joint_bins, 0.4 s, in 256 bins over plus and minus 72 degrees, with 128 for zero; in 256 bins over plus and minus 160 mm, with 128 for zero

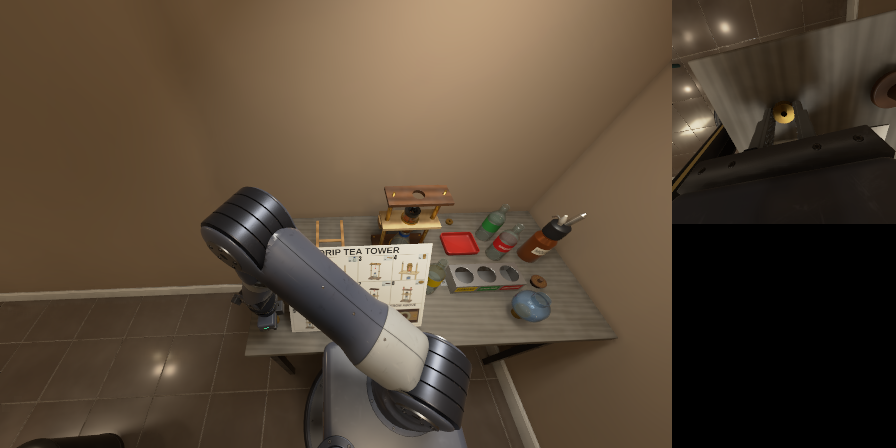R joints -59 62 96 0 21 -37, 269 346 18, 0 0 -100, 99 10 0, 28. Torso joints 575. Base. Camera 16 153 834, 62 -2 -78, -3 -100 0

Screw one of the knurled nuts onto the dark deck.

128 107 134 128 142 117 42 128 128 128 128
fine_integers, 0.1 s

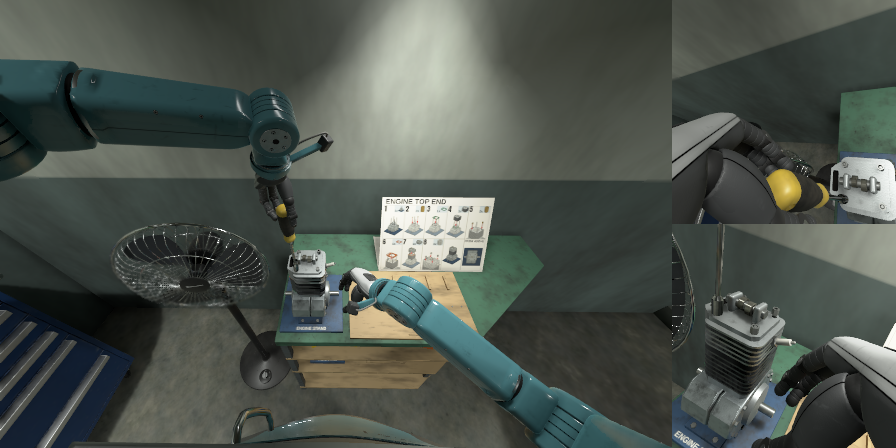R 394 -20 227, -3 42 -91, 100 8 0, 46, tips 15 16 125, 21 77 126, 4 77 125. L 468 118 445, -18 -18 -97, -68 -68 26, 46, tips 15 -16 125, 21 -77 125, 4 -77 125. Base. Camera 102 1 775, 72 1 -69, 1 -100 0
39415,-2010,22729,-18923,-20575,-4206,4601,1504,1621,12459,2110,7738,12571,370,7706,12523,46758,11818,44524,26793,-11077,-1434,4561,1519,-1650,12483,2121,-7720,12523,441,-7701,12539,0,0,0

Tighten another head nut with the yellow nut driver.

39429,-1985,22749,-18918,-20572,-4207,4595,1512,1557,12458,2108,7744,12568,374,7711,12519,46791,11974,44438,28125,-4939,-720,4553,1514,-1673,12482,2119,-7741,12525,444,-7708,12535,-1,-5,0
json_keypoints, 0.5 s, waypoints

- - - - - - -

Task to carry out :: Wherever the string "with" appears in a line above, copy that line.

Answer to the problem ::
joint_bins, 0.4 s, in 256 bins over plus and minus 72 degrees, with 128 for zero; in 256 bins over plus and minus 160 mm, with 128 for zero
Tighten another head nut with the yellow nut driver.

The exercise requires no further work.